Ofegou ao sentir a água gelada contra si, realmente doía, parecia inúmeras facas cortando sua pele e lhe rasgando sem piedade. Porém, mesmo assim nada saía de sua boca, não iria falar nada não até vê-la, mesmo sabendo que Scott não deixaria que sua protegida passasse por aquelas portas.
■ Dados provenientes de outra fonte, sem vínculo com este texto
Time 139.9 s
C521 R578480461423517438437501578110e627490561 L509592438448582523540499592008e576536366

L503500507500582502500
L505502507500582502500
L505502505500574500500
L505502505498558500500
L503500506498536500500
Não poderia ver sua amiga; ou melhor sua antiga amiga, nua sentada em uma cadeira no meio de um lugar escuro e vazio, amarrada e sentindo uma dor descomunal enquanto era ferida por aqueles que um dia lhe prometeram que sempre estaria segura, até traí-los.

Não necessariamente, acreditava.

Fechou os olhos abaixando sua cabeça, ofegante, tentando acumular forças para continuar viva, visto que, a organização Kanima não tinha piedade, nem consigo, havia sentido cada gesto doloroso contra si que estava pensando se realmente deveria manter-se de boca fechada. Malia nunca pensou que teria que passar por um processo como aquele novamente, havia esquecido de como era ficar presa enquanto lhe torturavam. Estava tão frio que sentia seu corpo dormente diante do espaço vazio onde estava trancafiada e a temperatura baixando a cada hora.

— Melhor dizer algo Malia ou vai acabar morrendo.

Foi a voz de Isaac que quebrou o silêncio novamente, queria rir, era engraçado a forma que via Isaac, lembrava-se que quando cruzaram o mundo para irem se afiliar a uma organização de assassinos pensou que nunca iria ver aquele lado deles, como era ingênua, havia realmente interpretado e fundido com o seu papel que tinha esquecido de como era matar, de como era ser um soldado sem piedade, agora ali encarando Isaac sentado em uma cadeira à sua frente vestindo apenas preto, recordou-se do tempo que estava do outro lado.